Sunday, November 11, 2007

How Blogging is not the modern Diary

For long, we have read about blog being online diaries. This might be true if all the evidence pointed to people to putting their private thoughts onto their blogs, not afraid to be fearless exhibitionists.

Some people do reveal their inner selves on their blogs.
The occasional sex worker, frustrated entrepreneur, the odd perturbed youngster, the wannabe writer, and some other types.

We might put out everything online, however 'unpretty' that might be, were we savvy to put 'nofollow' notices to search engines and were able to create password-protected blogs, but that is not the case.

Many blogs are notebooks in nature - professionals use this route to share what they are thinking about issues.
Blog Posts like mine are notebooks guised under the garb of newspaper-type, albeit more free-form, columns.
Others are like pamphlets - used by activists, self-promoters, PR people, so-called consultants/advisors and are often advertised as special research reports.

The Online Diary is a advertising medium. A megaphone.
The Online Diary is a conversation.

Wikipedia describes a diary as "a book for writing discrete entries arranged by date" and goes on to say that "some diarists think of their diaries as a special friend".
Even I can't say my blog is my best friend.

A tool, yes.

The Real Diary is often a conversation with yourself.
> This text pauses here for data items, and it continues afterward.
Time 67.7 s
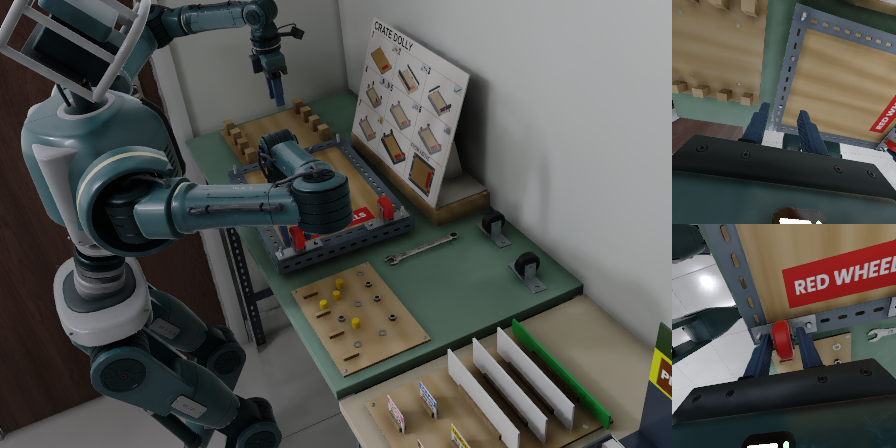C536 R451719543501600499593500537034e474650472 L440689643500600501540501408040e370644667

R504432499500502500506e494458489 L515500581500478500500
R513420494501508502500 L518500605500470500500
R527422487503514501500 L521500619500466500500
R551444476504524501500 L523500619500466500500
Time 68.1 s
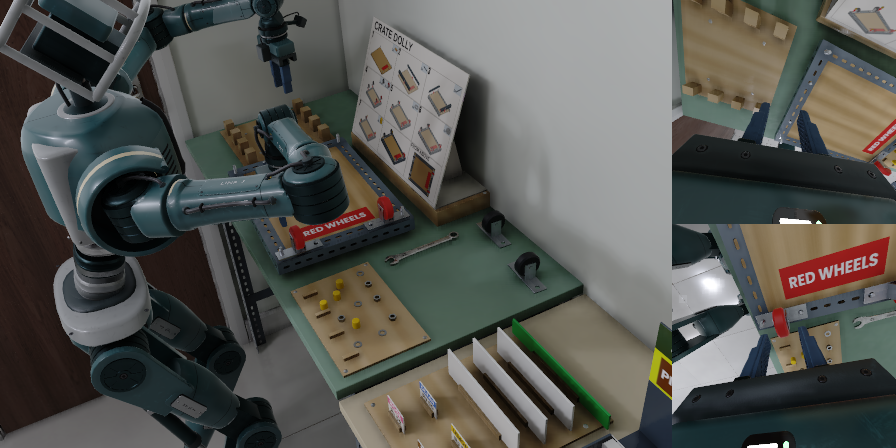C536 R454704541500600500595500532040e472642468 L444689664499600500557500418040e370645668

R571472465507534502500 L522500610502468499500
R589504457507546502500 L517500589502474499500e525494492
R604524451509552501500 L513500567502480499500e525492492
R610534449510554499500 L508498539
Or with a very close friend.
So, there is a difference.
You, the reader, is not my close friend.

That takes us to the most prized community of all - youngsters.
You might say they have a lot to learn about privacy as they get used to Social Networking sites, which are Instant Messaging services on Speed.
But, youngsters are savvy enough to know that blogs and other online publishing services are not diaries, merely almost free communication tool.